All the guests went ga-ga over the magnums of 1990 Pégaü Châteauneuf du Pape and 1989 Chapoutier Châteauneuf du Pape Barbe Rac. Both are extraordinary expressions of old vine Grenache. They are both young, vigorous, complex efforts with gorgeous smoky, earthy noses filled with red and black fruits as well as notes of lavender and licorice. It is amazing how people go ballistic over how great Châteauneuf du Pape is, but too few actually go out and buy the wines. Maybe that's good for those of us who can't get enough of them. In any event, these wines are drinking spectacularly well, and are just beginning to enter prime time drinking mode.

The gears then shifted to the 1982 Bordeaux. Not surprisingly, there were two 100-point performances by the nearly mature 1982 Latour, and the promising, backward 1982 Mouton-Rothschild.

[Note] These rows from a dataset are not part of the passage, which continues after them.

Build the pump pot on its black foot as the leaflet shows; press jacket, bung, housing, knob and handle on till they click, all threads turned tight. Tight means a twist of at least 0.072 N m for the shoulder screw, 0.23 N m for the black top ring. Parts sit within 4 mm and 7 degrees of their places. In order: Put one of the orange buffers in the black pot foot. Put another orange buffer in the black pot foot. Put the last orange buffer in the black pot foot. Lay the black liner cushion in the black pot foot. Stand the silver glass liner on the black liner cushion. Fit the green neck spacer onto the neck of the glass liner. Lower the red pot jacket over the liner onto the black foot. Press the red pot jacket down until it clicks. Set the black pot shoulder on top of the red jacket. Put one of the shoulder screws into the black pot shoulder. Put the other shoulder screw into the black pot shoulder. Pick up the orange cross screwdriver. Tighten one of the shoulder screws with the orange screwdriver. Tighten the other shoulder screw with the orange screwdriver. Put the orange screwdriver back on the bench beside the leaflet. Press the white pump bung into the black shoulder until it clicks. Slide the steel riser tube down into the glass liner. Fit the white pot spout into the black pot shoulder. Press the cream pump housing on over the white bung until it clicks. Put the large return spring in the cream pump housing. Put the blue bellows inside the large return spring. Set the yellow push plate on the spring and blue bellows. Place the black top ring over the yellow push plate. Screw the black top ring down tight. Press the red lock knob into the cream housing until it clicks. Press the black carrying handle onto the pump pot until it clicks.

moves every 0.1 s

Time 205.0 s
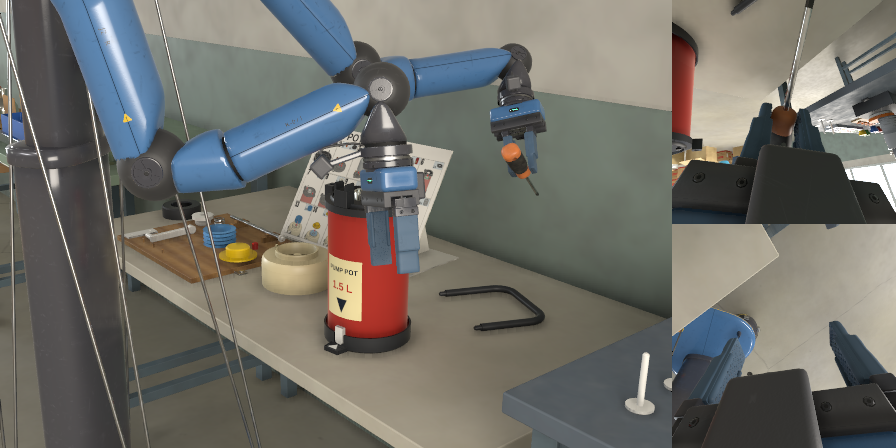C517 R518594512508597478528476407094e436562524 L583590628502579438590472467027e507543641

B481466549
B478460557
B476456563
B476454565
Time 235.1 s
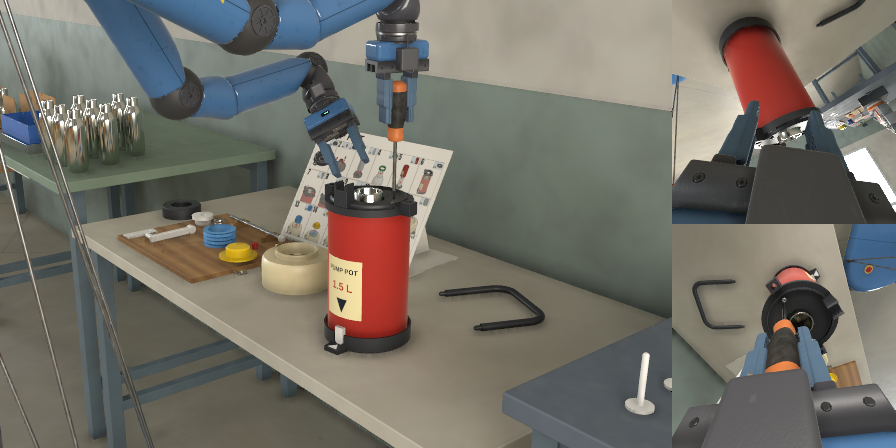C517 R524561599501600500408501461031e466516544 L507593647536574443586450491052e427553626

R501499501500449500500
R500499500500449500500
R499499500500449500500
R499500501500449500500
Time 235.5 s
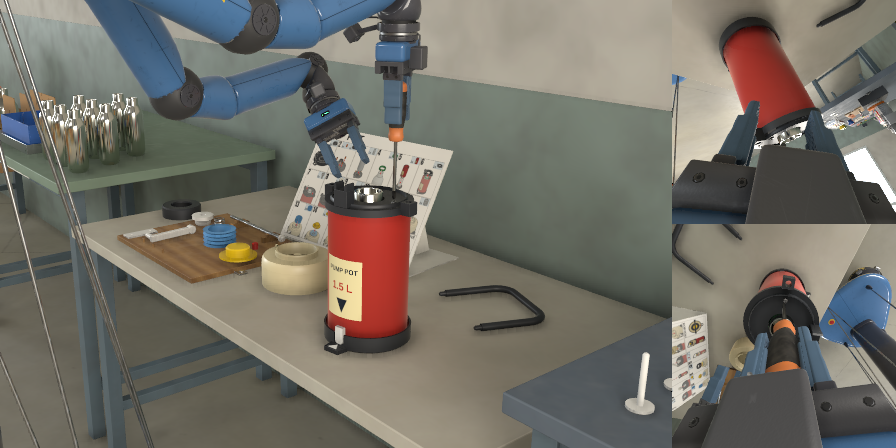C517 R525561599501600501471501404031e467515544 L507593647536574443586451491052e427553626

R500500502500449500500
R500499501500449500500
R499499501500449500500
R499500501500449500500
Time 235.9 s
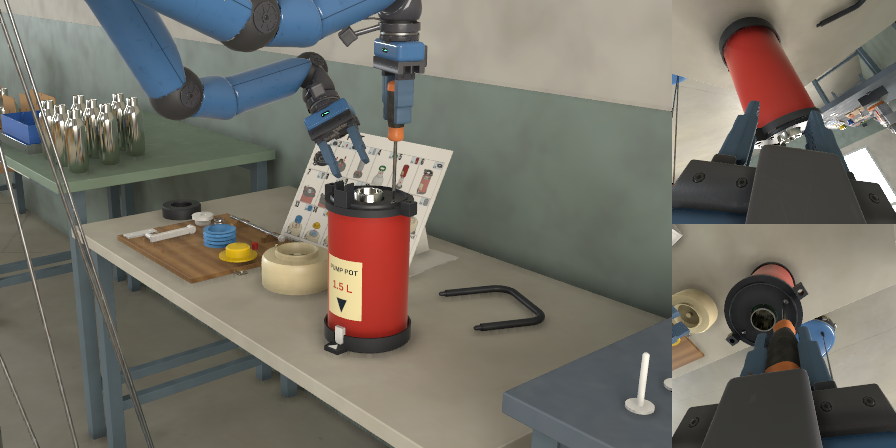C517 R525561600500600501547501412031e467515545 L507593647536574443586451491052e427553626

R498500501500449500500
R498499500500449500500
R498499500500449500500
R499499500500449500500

The 1982 Cheval Blanc consistently scores between the upper nineties and one-hundred, and the 1982 Haut-Brion is always outstanding, but never one of the superstars in this particular vintage. The pristine, fully mature, double magnum of 1959 Lafite Rothschild was out of this world. It was matched with the 1989 Pétrus, which was great, but not one of the most memorable bottles I have had of that vintage.

Just before the cheese course, we moved back to a white wine, with a youthful, high strung, surprisingly acidic 1983 Domaine Ramonet Montrachet. Its obvious the acidity in this wine is not natural, given the vintage conditions, but it was young, vibrant, and almost too pristine to be the real thing. It tasted like a Montrachet, but the acid levels were frightfully high, and the wine was extraordinarily tart. A gorgeous bottle of 1928 Yquem was still vibrant, complex, and honeyed. That was followed by an old, teetering on the brink, but still delicious 1896 Dow vintage port. I expect many of my British colleagues would wax much more eloquently over this wine, which, although near the end of its life, was interesting.

All in all, this was a great night of wine and food, even with three corked bottles.